For related articles and more information, please visit OCA’s Myth of Natural page.

While POM Wonderful’s Supreme Court victory over Coca-Cola doesn’t have any direct impact on the wave of consumer class action lawsuits over false advertising engulfing the trade, it still makes uncomfortable reading for regulatory affairs bosses at food and beverage companies, says attorneys.

David Biderman, a partner in Perkins Coie’s Consumer Class Action Defense practice, was speaking to FoodNavigator-USA after the Supreme Court said POM can sue Coke under the Lanham Act (unfair competition) for allegedly misleading consumers with its Minute Maid pomegranate blueberry juice labels – even if they comply with FDA regs (click HERE)

It was pretty stunning really

He said:
“This means that you have no safe harbor, no protection from this type of competitor lawsuit, even if your labels are fully compliant with very specific FDA labeling regulations, as was the case here [Coke complied with federal regulations governing juice labels].
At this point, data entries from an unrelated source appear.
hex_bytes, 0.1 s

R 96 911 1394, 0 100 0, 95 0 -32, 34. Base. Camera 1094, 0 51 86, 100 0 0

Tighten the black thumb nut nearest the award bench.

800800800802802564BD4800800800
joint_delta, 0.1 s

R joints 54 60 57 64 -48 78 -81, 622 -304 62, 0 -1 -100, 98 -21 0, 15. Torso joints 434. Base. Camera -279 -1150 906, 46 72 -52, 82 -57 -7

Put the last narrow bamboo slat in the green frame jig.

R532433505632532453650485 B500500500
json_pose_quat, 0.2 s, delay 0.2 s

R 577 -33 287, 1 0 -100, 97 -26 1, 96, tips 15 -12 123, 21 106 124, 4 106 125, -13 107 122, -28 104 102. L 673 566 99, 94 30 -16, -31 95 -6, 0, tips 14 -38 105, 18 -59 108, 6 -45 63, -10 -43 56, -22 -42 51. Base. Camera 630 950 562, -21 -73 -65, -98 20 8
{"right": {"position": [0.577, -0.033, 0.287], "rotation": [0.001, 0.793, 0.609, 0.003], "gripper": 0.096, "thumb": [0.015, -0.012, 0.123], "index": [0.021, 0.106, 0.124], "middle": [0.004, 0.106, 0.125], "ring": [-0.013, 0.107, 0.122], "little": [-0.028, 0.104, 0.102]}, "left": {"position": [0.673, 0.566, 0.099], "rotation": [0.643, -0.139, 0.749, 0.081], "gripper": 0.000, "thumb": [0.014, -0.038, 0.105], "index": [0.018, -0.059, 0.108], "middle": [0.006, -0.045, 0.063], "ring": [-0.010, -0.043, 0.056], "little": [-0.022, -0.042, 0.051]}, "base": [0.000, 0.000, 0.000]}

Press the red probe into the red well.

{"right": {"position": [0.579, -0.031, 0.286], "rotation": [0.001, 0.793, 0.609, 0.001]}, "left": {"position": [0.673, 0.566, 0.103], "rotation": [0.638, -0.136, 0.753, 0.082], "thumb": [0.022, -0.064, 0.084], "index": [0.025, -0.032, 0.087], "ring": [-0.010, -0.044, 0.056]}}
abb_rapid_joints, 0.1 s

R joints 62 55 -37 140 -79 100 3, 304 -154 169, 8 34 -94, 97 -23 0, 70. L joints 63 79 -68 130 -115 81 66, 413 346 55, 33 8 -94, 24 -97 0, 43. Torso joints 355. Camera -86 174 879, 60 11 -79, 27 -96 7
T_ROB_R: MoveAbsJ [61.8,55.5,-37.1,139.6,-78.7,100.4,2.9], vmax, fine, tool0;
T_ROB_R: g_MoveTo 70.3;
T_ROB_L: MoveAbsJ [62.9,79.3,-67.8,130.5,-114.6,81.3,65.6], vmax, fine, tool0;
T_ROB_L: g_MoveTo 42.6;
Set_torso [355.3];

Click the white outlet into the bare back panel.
“It was pretty stunning really. They basically said, FDA [compliant]
or not, you’re fair game.”

Arnold Friede, senior food and drug attorney with Sandler, Travis & Rosenberg, P.A. in Miami, added:
“Wow. I’ve hardly ever seen a Supreme Court Opinion that was so clear, direct, and conclusive. Compliance with FDA labeling requirements becomes, in effect, a floor, and in no sense a ceiling.

“One key implication is that food companies must take care to consider the overall message communicated by the label as a whole and not merely stand on isolated aspects that might be compliant with FDA rules.”